Este atrevido provinciano de Nazareth descubrió la
falsedad de los escribas y su baja autoestima que los hacía depender de las
reverencias y puestos honoríficos para sentirse valiosos.Los caricaturistas y humoristas críticos que hoy
vemos, leemos o escuchamos, tienen un gran ejemplo de inspiración para su
trabajo.
Las viudas en esa sociedad patriarcal no podían
manejar sus bienes, ni defenderse en los tribunales; así que confiaban en algún
escriba para que los administrara y defendiera. Estas “joyitas”, para ganarse
la confianza de las viudas, simulaban ser muy piadosos y cumplidores de la ley,
pero utilizaban sus conocimientos y la supuesta piedad, para abusar de ellas,
engañarlas y quitarles lo poco que tenían.
Jesús desenmascaró la mentira y el engaño que
escondían detrás de sus trajes pomposos y de su piedad socarrona. Invitó a toda
la gente a tener cuidado y a no dejarse engañar. Lo había dicho muchas
veces: “sencillos como palomas, sagaces como serpientes” (Mt
10,16); “comprendan que si el dueño de casa supiera a qué hora viene el
ladrón, no le dejaría abrir un boquete. Lo mismo ustedes: estén preparados…” (Lc
10,39). Debía decirlo directamente: “¡Esa gente que devora los bienes
de las viudas, y sólo por aparentar hace largas oraciones, recibirá un castigo
más severo!”
Hoy podríamos decir lo mismo de tantos ladrones de
cuello blanco. De muchos profesionales que aprovechan su profesión y la ignorancia
de la gente para engañar. Aquí no se escapa ninguno: “en todas partes
se cuecen habas”, decían nuestras abuelas. Hay sacerdotes, abogados,
economistas, médicos, artistas, científicos, etc. Los hay también muy honestos,
responsables, serviciales y entregados a su profesión, pero hay que tener
cuidado. Necesitamos un ojo muy crítico, como el de Jesús, no para juzgar, ni
para echar en un mismo costal a todos los profesionales porque algunos fallan;
sí para tener cuidado y descubrir quienes están al acecho y con quienes se
puede trabajar. Necesitamos utilizar nuestra profesión no para engañar sino
para servir, y dar lo mejor de nuestra riqueza interior.

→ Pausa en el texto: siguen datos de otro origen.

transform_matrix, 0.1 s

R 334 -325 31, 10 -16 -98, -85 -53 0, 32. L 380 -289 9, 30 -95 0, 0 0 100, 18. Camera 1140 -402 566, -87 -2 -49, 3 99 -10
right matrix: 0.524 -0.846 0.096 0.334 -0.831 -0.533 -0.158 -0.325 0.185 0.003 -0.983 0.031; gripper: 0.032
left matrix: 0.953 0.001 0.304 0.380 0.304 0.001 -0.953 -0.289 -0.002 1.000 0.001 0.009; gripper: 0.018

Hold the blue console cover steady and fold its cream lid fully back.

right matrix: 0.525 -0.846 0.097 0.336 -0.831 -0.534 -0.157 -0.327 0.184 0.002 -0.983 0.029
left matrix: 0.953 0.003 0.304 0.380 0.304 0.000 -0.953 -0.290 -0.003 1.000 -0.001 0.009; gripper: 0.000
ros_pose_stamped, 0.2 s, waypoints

Luego, su ojo crítico lo llevó a ubicarse en un
lugar estratégico del templo para apreciar el panorama. Dirigió su mirada hacia
las alcancías donde los fieles depositaban sus ofrendas. Por las grandes
cantidades de dinero que movía, el templo se había convertido en una especie de
Banco central. Durante el tiempo de la Pascua las entradas eran más abundantes por
la gran cantidad de gente que acudía a la fiesta, especialmente por los judíos
de la diáspora, quienes disfrutaban de mejores condiciones de vida en el
extranjero y daban los mejores donativos.

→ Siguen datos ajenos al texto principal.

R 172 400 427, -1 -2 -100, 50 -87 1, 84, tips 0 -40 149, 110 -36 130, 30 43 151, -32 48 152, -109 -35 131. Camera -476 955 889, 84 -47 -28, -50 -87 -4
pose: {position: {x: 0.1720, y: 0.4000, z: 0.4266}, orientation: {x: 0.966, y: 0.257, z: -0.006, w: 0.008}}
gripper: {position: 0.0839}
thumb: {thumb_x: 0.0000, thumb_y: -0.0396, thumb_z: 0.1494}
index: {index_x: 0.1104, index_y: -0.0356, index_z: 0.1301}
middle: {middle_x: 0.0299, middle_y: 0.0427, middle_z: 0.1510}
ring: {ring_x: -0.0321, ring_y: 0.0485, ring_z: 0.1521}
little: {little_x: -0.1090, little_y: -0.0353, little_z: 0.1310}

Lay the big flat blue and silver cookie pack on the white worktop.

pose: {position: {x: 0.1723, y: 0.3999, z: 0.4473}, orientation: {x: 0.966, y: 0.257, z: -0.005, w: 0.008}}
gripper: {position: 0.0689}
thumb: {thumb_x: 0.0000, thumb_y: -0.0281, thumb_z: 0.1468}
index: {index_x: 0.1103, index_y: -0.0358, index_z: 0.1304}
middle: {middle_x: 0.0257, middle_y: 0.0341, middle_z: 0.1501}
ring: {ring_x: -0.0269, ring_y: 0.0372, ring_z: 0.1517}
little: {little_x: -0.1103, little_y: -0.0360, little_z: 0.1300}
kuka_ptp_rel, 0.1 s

Los sacerdotes, levitas y toda la jauría de hienas
hambrientas, que se lucraban de la piedad de la gente, así como los curiosos
que se agolpan alrededor, ponían especial interés en los ricos y en sus grandes
ofrendas. Los pobres pasaban inadvertidos. Jesús, por el contrario, resaltó la
donación de una viuda pobre y sin importancia para el común de la gente.
Nuevamente estamos hablando de una lógica distinta a la lógica del mundo, a
los criterios mercantilistas (oferta y demanda) y
economicistas (inversión – ganancia, costo – beneficio). La lógica de Jesús es
la lógica de Dios: “Mis pensamientos no sus pensamientos, ni sus
caminos son mis caminos, dice el Señor” (Is 55,8)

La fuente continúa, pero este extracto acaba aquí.